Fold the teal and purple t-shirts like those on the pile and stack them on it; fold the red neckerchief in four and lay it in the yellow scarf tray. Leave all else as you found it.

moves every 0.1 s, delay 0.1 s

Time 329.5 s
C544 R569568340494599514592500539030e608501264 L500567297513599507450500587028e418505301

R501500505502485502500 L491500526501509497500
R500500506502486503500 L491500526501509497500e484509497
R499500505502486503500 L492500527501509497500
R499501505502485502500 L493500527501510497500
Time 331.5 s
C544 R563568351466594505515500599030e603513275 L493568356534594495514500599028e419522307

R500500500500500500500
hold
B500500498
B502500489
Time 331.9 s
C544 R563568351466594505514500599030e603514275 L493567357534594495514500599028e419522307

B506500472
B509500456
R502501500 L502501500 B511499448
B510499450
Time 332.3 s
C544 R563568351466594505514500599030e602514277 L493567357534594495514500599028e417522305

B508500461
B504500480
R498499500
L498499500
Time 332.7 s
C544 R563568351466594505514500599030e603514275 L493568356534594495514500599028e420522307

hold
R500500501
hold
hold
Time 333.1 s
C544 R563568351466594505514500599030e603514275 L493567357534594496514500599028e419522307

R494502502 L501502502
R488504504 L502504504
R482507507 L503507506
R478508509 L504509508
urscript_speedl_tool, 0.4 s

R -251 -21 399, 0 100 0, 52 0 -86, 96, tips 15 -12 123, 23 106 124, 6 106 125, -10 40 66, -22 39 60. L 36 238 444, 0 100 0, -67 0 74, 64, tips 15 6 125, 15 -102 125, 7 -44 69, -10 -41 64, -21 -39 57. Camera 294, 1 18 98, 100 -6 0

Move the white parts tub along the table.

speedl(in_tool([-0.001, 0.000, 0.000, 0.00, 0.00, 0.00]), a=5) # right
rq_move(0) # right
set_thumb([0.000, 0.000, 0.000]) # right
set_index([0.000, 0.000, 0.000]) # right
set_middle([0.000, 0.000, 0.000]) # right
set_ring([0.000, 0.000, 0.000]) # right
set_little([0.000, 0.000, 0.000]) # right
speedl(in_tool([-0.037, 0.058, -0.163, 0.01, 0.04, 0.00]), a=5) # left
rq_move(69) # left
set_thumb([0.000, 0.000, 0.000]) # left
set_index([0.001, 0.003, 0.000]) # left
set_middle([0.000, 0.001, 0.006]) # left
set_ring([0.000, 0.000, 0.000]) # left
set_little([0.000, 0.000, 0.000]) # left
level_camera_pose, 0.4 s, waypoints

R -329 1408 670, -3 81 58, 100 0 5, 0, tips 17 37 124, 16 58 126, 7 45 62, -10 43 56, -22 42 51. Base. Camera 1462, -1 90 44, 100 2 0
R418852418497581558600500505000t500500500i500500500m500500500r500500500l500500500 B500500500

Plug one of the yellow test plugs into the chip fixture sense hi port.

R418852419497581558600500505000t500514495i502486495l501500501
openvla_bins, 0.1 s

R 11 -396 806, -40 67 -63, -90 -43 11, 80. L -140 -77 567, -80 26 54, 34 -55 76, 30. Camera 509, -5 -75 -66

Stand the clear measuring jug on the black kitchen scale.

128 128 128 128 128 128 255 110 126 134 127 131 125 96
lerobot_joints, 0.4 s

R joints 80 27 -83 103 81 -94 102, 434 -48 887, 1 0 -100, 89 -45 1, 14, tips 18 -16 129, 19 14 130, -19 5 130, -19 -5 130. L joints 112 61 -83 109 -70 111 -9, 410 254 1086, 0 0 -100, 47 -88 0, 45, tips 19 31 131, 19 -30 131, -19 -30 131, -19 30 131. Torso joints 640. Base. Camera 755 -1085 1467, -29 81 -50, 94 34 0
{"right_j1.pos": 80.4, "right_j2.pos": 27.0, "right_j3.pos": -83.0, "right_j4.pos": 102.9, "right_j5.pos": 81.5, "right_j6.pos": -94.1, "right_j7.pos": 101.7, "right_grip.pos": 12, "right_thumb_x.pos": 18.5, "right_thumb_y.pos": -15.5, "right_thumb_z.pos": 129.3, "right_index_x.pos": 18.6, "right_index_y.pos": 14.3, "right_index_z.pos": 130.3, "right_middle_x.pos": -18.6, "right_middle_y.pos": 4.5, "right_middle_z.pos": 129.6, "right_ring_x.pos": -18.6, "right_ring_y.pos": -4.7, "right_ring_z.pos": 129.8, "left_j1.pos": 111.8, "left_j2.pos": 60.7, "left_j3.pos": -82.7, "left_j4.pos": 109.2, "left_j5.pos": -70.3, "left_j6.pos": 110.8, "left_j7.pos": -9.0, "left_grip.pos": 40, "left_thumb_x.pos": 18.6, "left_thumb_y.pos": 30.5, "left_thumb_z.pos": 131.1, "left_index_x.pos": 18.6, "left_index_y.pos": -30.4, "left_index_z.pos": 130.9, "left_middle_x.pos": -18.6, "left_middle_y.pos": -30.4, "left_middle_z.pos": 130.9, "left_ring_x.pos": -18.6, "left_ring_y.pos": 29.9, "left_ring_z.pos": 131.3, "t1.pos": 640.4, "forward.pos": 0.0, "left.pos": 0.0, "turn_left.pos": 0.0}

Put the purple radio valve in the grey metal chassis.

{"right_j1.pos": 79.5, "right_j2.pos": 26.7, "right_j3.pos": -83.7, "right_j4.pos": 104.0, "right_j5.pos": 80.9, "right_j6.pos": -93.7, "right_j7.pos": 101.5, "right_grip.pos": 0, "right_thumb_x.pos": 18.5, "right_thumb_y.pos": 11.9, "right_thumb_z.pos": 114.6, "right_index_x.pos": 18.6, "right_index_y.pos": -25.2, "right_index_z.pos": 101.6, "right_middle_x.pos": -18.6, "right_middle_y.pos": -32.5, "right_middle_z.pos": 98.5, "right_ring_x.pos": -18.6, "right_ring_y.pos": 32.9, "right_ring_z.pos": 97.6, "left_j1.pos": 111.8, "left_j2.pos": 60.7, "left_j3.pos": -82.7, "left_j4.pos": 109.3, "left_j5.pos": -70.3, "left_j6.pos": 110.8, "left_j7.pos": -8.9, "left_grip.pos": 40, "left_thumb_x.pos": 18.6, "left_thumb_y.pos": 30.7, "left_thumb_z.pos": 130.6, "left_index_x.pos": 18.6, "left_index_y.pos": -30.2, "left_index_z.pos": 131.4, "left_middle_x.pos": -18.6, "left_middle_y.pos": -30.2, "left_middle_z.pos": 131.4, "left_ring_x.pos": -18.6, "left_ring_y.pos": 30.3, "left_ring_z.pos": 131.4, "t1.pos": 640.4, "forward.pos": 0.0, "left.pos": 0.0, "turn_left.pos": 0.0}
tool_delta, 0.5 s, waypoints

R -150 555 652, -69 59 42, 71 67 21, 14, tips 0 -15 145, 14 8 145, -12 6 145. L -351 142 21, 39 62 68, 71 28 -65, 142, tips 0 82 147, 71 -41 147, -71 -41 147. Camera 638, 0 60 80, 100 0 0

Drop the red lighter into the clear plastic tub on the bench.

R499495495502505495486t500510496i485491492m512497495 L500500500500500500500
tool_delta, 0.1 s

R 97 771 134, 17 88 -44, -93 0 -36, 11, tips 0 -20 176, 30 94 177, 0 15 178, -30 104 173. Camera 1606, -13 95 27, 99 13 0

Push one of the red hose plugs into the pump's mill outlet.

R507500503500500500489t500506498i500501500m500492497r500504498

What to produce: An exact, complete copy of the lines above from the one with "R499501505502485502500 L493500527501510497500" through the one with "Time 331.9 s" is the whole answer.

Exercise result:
R499501505502485502500 L493500527501510497500
Time 331.5 s
C544 R563568351466594505515500599030e603513275 L493568356534594495514500599028e419522307

R500500500500500500500
hold
B500500498
B502500489
Time 331.9 s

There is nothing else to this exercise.